Thursday, July 23, 2015

Medication Scare



Medications! Oh how I hate them. Well, I’ll be honest there are some prescription meds that can be fun I’m on but in all I hate them. I’m no stranger to taking medications. I’ve been taking them since I was a young child and as an adult I’ve always managed them myself. I took them for severe asthma on a daily basis as preventive treatment as a child. Carried an inhaler with me everywhere I went. I was a sickly child. Had pneumonia five times which landed me in the hospital three of the times. Of all the sicknesses I’ve had that one I out grew.

But I also grew up undiagnosed with childhood bipolar which later got me diagnosed with Bipolar 1 mixed rapid cycling with psychotic features where I tend to lean on the depressive side. I was diagnosed in my early 20’s. Twenty-four I think. So I’ve been taking meds for that ever since. Almost twenty years as long as I’ve been med compliant. Being mentally ill and med compliant doesn’t always go hand in hand. But for the most part I have been. I’ve had my mishaps with my mental health medications in the past years ago. Some on purpose, some not on purpose. The on purpose times were during dark depressive days I was fighting just to stay alive. The not on purpose days were due to side effects or getting new prescriptions and the meds not mixing well. 

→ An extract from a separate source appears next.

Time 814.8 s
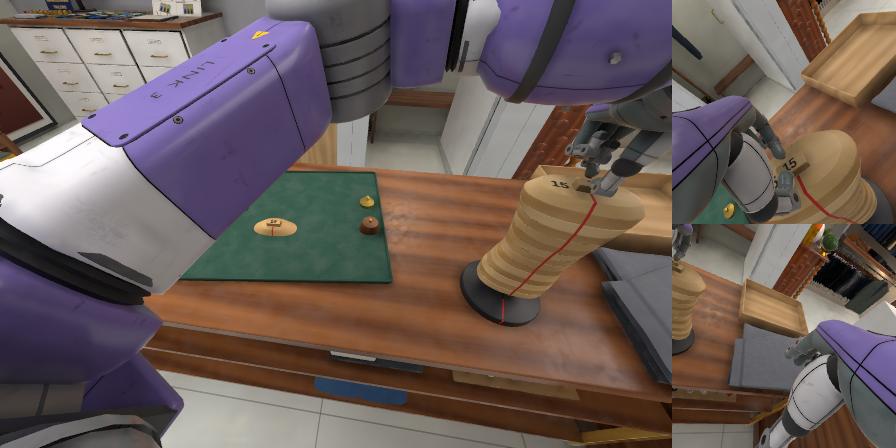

I had a scare the day before yesterday that many of my Facebook friends from my regular page know and my dementia support group already know about. At 8:00am I took my morning meds. Around 10:00am for some reason thought I hadn’t taken them so I took them again. Within two hours I took double the dosages of all my morning meds. Some of them are very dangerous to take too much of. My chest started hurting and I was getting very foggy and extremely exhausted. One med was a blood pressure pill I take for migraine prevention. Another was an anticonvulsant. Another a sedative and a benzodiazepine with a muscle relaxer. Luckily I was talking to my wife on Facebook and told her what was going on. She rushed home and took me to the emergency room where they monitored me for a few hours. My blood pressure was a little low for a while and the EKG was fine. My blood pressure returned to normal and I was released to sleep it off. Needless to say I’m ok and we have already come up with a new system to distribute me my daily meds.

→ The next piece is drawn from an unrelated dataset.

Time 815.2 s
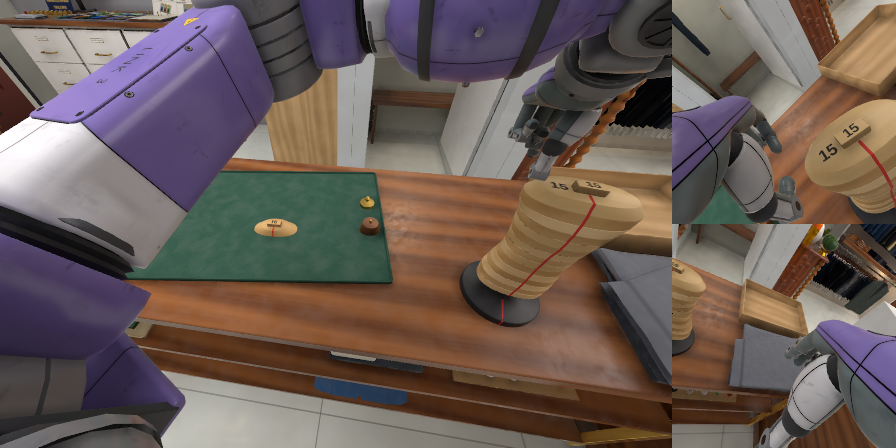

I received wonderful words of encouragement on Facebook with countless words of advice on how to possibly come up with ways to handle my medications all of which my wife and I can glean from. They showed so much love.

Like I said, I’m no stranger to medication. I’ve taken it for almost 40 years. Medications are a two-edged sword. They play a vital part in helping the person with dementia to sleep, in controlling their agitation, or in treating other conditions. At the same time, they are susceptible to overmedication and to reactions from combinations of drugs. 

I don’t know if it was the dementia that caused me to forget I took my meds or if it was a side effect of one my meds. I didn’t take anything new or anything out of schedule. I took my 8:00am meds as usual, with coffee and a Coke. However, I have been more forgetful here lately. 

So it seems I am no longer able to manage my own medications now. I knew the day would come. And I have always feared a dangerous mishap with my medications. So I’m glad it didn’t turn out worse than it did. We left the hospital and went to McDonald’s. 

I handle the loss of independence fairly well. I know it will all come in steps one at a time eventually. I can’t control it. I can’t foresee it and I accept that. I can’t even anticipate the speed of each arrival. I accept the fact that now my wife will prepare my medications each night and prepare for them for me for the next day. I understand it is for my safety and so that it means I will be around longer for her. Rather than getting angry at this loss of independence I have to accept it with grace that I have a loving wife who is here for me to accept me as I am and is willing to care for me as this disease comes.